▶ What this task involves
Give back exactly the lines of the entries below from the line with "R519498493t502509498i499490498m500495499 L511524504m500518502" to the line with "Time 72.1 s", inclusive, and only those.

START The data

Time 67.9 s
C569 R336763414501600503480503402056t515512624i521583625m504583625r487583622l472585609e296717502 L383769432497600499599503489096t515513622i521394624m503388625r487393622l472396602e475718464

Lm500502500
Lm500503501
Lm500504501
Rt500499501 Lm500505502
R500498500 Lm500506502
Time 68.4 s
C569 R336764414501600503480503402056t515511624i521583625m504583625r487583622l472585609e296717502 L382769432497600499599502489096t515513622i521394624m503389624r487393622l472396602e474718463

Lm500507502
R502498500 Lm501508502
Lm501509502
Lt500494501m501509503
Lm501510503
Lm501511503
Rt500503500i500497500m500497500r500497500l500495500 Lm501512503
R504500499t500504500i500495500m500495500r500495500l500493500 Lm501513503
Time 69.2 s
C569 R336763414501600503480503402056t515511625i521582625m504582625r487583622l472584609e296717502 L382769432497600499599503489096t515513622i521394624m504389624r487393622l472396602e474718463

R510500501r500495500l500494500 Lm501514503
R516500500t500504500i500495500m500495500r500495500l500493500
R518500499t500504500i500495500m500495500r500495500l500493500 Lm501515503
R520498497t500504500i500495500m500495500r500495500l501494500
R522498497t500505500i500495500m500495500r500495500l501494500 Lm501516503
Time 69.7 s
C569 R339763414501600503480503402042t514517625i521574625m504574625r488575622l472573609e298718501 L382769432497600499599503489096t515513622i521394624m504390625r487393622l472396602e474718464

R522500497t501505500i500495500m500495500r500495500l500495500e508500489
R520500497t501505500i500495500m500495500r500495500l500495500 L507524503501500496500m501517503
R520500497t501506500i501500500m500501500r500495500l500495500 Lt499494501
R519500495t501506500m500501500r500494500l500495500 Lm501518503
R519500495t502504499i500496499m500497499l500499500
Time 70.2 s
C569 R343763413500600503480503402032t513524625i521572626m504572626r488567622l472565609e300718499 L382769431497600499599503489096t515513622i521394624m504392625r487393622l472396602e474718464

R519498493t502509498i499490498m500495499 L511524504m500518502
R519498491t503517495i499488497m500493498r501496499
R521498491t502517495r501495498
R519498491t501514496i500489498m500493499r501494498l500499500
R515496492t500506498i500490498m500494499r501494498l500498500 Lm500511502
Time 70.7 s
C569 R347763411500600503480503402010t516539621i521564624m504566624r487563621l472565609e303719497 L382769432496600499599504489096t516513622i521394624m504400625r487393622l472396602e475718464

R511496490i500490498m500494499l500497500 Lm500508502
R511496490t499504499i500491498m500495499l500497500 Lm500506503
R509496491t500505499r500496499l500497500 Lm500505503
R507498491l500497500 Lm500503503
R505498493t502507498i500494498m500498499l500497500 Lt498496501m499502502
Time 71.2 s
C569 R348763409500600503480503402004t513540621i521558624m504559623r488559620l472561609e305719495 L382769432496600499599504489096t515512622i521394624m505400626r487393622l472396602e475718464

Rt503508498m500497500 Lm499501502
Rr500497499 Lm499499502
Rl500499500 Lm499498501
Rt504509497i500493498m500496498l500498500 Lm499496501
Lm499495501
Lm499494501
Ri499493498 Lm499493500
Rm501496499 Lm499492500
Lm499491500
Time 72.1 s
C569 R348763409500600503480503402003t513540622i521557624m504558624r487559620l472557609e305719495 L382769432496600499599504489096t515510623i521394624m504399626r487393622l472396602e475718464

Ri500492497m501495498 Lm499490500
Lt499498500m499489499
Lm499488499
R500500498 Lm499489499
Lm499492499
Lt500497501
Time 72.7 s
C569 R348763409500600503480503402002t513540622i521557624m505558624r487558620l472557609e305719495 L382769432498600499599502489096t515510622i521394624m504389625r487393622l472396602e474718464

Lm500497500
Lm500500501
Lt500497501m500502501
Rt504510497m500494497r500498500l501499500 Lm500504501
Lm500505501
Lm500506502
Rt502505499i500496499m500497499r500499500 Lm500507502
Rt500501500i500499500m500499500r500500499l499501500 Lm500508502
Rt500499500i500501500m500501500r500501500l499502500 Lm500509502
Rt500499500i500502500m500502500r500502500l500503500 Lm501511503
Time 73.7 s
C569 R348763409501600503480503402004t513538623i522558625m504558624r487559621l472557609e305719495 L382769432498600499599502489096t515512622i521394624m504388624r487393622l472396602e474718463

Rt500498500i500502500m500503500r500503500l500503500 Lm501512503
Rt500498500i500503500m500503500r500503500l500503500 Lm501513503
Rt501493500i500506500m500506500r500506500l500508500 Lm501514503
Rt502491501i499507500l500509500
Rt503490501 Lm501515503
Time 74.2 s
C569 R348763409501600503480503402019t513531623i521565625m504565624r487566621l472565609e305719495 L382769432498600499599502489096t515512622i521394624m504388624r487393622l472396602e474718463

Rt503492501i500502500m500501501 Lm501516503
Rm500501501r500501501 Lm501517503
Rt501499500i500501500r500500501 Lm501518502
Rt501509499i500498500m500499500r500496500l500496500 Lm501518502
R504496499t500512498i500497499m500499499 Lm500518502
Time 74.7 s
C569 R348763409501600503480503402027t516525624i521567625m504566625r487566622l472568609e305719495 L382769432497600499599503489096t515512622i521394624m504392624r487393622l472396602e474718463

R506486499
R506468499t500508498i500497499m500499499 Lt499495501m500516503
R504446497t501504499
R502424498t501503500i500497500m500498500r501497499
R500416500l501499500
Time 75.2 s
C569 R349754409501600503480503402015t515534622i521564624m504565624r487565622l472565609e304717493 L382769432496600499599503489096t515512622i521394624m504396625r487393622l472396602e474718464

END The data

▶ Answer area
R519498493t502509498i499490498m500495499 L511524504m500518502
R519498491t503517495i499488497m500493498r501496499
R521498491t502517495r501495498
R519498491t501514496i500489498m500493499r501494498l500499500
R515496492t500506498i500490498m500494499r501494498l500498500 Lm500511502
Time 70.7 s
C569 R347763411500600503480503402010t516539621i521564624m504566624r487563621l472565609e303719497 L382769432496600499599504489096t516513622i521394624m504400625r487393622l472396602e475718464

R511496490i500490498m500494499l500497500 Lm500508502
R511496490t499504499i500491498m500495499l500497500 Lm500506503
R509496491t500505499r500496499l500497500 Lm500505503
R507498491l500497500 Lm500503503
R505498493t502507498i500494498m500498499l500497500 Lt498496501m499502502
Time 71.2 s
C569 R348763409500600503480503402004t513540621i521558624m504559623r488559620l472561609e305719495 L382769432496600499599504489096t515512622i521394624m505400626r487393622l472396602e475718464

Rt503508498m500497500 Lm499501502
Rr500497499 Lm499499502
Rl500499500 Lm499498501
Rt504509497i500493498m500496498l500498500 Lm499496501
Lm499495501
Lm499494501
Ri499493498 Lm499493500
Rm501496499 Lm499492500
Lm499491500
Time 72.1 s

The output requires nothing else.